過去の精算
「君、ヒロ君って言うだ?」
ヒロ君を含め、彼らはどう見ても私より若い。
二十代前半と言ったところだろうか?
「おねぇさん。
実はヒロ最近彼女にフラれたばかりでさぁ、良かったら慰めてあげてよ?」
「へー、ヒロ君フラれたの?」
「うるせぇー、ほっとけ!」
ちょっと、粋がってる様に見えるが、根は真時目なコ達だと思う。
入って来た時、みんな作業着のボタンを上まできっちり閉めて着ていた。
「ほっといて欲しいなら、声掛けないでくれる?」
ヒロ君は、私の言葉にうつむき、“ 店どこ?” と、聞いた。
「え?」
「あんたが働いてる店!
この辺で、この時間に銭湯来るって言ったら、キャバでしょ?」
へー鋭いじゃん?
「ライオンって店知ってる?
そこで働いてる。
良かったら皆んなで来て?
チャージ料くらいなら、おねぇさんが奢ってあげる」
私は、“ じゃーね “ と、銭湯を後にした。
銭湯の帰り、スーパーで少し買い物して、店に帰って来た。
カウンターの中に残っていた洗い物を済ませて、スーパーで買って来た鯖で南蛮漬けを作り、その他にも、キンピラなどを作って冷蔵庫へ入れた。
「よし! こんなもんでしょ?」
ここ(ライオン)のおつまみは、チーズと乾き物(ピーナツやアーモンド)しか無くて、お腹が空いても、それくらいしか食べるものが無いのだ。
まぁ、出前を頼んだら良いのだが、遅い時間配達してくれるお店は、お寿司屋さんくらいしか無くて、値段もそれなりにする。

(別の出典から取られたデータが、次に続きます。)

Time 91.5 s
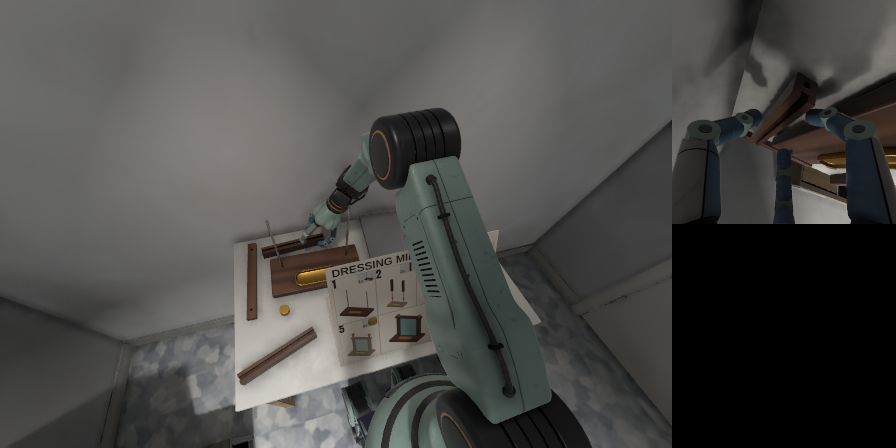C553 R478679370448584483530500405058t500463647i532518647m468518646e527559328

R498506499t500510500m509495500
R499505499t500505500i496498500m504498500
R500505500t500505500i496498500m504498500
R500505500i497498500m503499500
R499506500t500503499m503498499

だから、女の子達はなかなか自分から頼む事が、出来ない。
かと言って、お客さんに高いお寿司をねだると、良い顔はしないし、お酒の注文も減る。
お酒の注文が減れば、自分達の売り上げにつながらない。
その為、空腹だろうと皆んなお酒を飲むしか無いのだ。
だが、そんな事続けていては体に良くない。
だから、少しでもみんなの為になれば、と作ってみた。